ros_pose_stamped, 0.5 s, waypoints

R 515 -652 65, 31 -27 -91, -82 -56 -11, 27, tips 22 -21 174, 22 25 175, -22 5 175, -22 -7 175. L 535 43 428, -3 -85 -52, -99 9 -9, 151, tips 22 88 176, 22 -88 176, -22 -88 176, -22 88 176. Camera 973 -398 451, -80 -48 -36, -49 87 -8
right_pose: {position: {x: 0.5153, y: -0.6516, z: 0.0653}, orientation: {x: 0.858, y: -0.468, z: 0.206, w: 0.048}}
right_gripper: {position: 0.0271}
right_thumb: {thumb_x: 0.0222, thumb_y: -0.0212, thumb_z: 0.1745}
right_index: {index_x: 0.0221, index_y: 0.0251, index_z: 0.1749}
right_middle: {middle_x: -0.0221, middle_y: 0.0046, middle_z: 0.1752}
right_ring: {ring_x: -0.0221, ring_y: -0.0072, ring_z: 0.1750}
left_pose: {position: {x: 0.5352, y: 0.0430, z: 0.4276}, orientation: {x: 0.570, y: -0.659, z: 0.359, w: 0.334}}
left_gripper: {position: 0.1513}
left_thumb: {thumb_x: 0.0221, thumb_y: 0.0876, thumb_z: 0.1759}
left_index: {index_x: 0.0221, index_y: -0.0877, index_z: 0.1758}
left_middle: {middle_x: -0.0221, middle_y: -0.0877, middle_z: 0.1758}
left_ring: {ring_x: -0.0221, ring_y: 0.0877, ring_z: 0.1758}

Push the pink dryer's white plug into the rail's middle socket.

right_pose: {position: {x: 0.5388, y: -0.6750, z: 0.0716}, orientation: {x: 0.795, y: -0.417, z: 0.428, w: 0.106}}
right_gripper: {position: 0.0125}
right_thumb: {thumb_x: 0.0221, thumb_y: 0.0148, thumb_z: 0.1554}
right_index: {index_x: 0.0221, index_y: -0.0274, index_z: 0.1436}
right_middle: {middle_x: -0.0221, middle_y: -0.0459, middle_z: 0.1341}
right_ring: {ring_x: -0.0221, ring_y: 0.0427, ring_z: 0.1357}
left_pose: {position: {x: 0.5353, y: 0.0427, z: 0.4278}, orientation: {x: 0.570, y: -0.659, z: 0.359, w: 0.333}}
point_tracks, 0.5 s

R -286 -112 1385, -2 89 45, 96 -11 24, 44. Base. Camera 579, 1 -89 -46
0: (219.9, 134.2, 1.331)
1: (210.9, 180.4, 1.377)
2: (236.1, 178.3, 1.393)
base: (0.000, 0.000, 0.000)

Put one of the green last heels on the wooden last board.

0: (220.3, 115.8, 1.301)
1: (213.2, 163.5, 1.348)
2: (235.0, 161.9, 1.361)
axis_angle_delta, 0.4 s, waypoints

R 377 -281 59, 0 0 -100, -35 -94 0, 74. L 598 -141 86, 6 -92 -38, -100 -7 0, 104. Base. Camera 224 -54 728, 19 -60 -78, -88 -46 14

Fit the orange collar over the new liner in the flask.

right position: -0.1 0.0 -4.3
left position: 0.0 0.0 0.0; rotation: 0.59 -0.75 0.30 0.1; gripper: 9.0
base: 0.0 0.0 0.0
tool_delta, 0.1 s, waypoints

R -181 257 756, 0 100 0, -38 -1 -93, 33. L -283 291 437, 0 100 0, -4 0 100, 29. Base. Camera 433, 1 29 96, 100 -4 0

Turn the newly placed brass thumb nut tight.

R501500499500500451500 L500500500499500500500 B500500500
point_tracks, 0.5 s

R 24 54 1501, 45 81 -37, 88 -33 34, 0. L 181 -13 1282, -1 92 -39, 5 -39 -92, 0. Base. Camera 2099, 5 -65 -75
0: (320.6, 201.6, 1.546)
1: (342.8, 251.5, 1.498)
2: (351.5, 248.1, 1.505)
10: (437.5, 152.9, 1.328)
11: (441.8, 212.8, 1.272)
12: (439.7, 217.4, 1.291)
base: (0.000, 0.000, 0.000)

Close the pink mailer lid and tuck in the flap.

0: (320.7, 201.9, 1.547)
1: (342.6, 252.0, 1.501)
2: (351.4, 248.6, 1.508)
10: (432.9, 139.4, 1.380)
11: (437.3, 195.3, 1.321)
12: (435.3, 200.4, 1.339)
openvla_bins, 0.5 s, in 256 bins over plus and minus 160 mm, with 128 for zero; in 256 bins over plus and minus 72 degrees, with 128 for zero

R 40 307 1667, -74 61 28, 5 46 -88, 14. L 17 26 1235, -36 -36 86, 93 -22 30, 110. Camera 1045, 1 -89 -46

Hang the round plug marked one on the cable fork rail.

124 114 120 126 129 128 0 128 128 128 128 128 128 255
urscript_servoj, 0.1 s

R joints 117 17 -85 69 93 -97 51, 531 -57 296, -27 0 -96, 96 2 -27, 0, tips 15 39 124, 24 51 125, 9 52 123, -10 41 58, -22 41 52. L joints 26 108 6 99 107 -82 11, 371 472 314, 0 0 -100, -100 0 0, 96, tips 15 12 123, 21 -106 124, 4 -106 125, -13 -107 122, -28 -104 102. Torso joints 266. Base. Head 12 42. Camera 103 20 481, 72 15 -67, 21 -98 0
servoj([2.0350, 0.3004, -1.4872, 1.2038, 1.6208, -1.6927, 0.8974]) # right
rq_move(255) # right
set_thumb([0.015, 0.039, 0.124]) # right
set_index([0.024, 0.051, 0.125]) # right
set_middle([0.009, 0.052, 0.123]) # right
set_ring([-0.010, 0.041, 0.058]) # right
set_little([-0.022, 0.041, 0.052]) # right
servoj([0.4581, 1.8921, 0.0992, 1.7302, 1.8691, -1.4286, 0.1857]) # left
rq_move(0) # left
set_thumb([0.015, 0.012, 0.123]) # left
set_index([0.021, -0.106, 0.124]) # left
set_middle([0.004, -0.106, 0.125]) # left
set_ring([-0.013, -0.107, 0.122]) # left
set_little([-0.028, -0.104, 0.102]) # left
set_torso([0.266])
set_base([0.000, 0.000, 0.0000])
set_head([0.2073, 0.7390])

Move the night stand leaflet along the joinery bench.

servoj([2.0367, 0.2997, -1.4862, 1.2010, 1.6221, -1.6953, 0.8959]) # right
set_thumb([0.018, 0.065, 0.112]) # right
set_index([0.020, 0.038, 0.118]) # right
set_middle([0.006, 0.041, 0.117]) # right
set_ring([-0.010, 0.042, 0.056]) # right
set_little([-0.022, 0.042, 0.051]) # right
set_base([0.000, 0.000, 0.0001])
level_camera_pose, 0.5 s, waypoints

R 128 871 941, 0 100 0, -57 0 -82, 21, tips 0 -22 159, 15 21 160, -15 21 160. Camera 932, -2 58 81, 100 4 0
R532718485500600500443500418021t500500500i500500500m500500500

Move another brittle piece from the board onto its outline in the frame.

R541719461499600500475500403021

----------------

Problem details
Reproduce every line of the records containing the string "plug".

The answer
Push the pink dryer's white plug into the rail's middle socket.
Hang the round plug marked one on the cable fork rail.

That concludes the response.